F.S.G seemed to be at a friendly shop, a darling Margaret Nicholson, author of book on linguistic usage, was doing rights, a sweet Bob Wolforth was the comptroller, Giroux was a bit forbidding in his banker's suit, Roger had an elegant and smart secretary in Peggy Miller, the one editor I hit if off with, Henry Robbins, who edited Tom Wolfe & Donald Barthelme, left soon for Simon & Schuster. There were several gay editors, Roger it turned out despised gays, but not lording it over them – overall FSG
struck waif me as a pretty homey place, and that Dorothea Straus,
according to Boris Kaschka's HOTHOUSE
would later describe it as a sexual sewer, was not something I became aware of at the locus. However, traveling with Roger to the Frankfurt Bookfair & staying at the same hotel I realized that his tastes ran in the direction of heterosexual hardcore.

My third author was Nelly Sachs. I happened to have the option on Nelly Sachs at the time that one fine morning in Fall 1966, on waking, the NY Times greeted me with the news of the award. I called Roger and promised to translate a half dozen poems for the next editorial meeting. Then I hired Michael Hamburger and Ruth and Mathew Mead to translate together with me. For me the translation of 65 of those poems was my mourning work and it wiped me out emotionally, which is why I did not participate in the 2ndvolume that FSG published.
Things therefore went well initially. All first ten Hese titles were sold to Bantam Books for handsome advances, NARCISS for $ 500,000. CAMENZIND and BENEATH THE WHEEL for 250,000 however I received accounting and the agreed royalties only on the first five of the first ten book contract I just discovered. I recall buying a Napoleon style raincoat in Paris and turning it over to author Peter Handke in 1971 when he was in need and was indeed already an early and future conqueror and how we (his wife and buddy Kolleritch of Short Letter Long Farewell fame, and I) were amused how well the coat suited him and how excellently he struck the emblematic pose!
    At the same time that I made the so surprising discovery of the halving of the percentage in Spring 2014 and then realized that Farrar, Straus had not paid me the royalties due under my 1966 agreement on the second 
    five titles of the first ten book Hesse contract, all published in the first half of the 1970s and all sold to Bantam mass paperback for very large advances in which I was meant to participate, I had been bugging Roger Straus, for quite some time, since 1994 to be precise, pay up under the second ten book contract.
    First ten book titles on which I have never been paid my share.
  • Pictor's Metamorphoses: And Other Fantasies
    Hours in the Garden and Other Poems: A Bilingual Edition (English and German Edition)
  • Knulp: Three Tales from the Life of Knulp
  • Strange News from Another Star and Other Tales by Hermann Hesse.
  •  If the War Goes on: Reflections on War and Politics by Hermann Hesse (Jun 1971)
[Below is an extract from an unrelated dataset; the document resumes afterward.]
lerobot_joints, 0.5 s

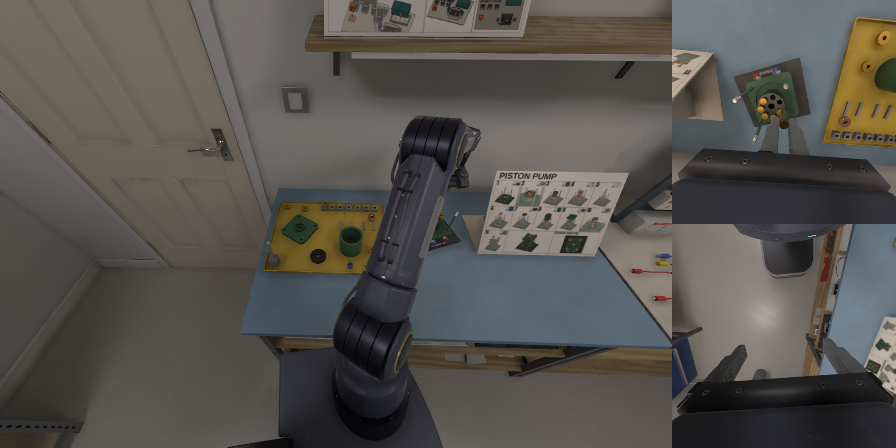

  • The fact that I made this discovery - (while  attempting off and on for the past twenty years to get Farrar Straus to live up to our agreement with respect to the second ten book Hesse contract which I negotiated in 1969 while still in their employ, and which ten titles I selected) as well as a number of other titles (*) - that kind of  unawareness on my part shows, on the one hand, a certain indifference or nonchalance as long as my income suffices for someone who about 30 years ago chose to work exclusively as a writer and scholar and occasional translator. I had seen and experienced quite enough during my twenty-five years in New York. That is, it manifests a peculiarity of editors who regard themselves as servants of their betters, the authors, and who far too often think too little of themselves. Genuegsam
  •  is the German word and although the word has a certain social acceptability it does not really signify a happy state of being, or how anyone ought to be. Turns out that it is self-destructive not to be greedy. For one thing, these servants become far too easy to exploit. So how did this come about?
  • In 1969 Roger Straus and I negotiated a second 10 book contract with Suhrkamp, the selection being mine, especially keen I was on Hesse letters many of which advised those who had approached him to find someone but not him as a leader preferably to become inner-directed (I made a selection which FSG eventually published with Ted Ziolkowski as outside editor). Since I knew of F.S.G.'s reluctance to commit huge amounts to advances I managed to get both parties to come together at the sum of $ 5,000 per title on signing, that is, a total of $ 50,000; and this was the one time I had lunch at the Four Seasons - the Suhrkamp New York agent, whom I had no idea I might replace on her resigning the account, was the Berliner Joan Daves, whom I much liked for her 30s stylishness, and whose husband Ashton I would later use as translator for Adorno as editor at Continuum Books, and I can’t say I ever paid attention or noticed that Roger was a chintzy tipper. I myself, having had barista-type jobs, make sure to tip even when broke.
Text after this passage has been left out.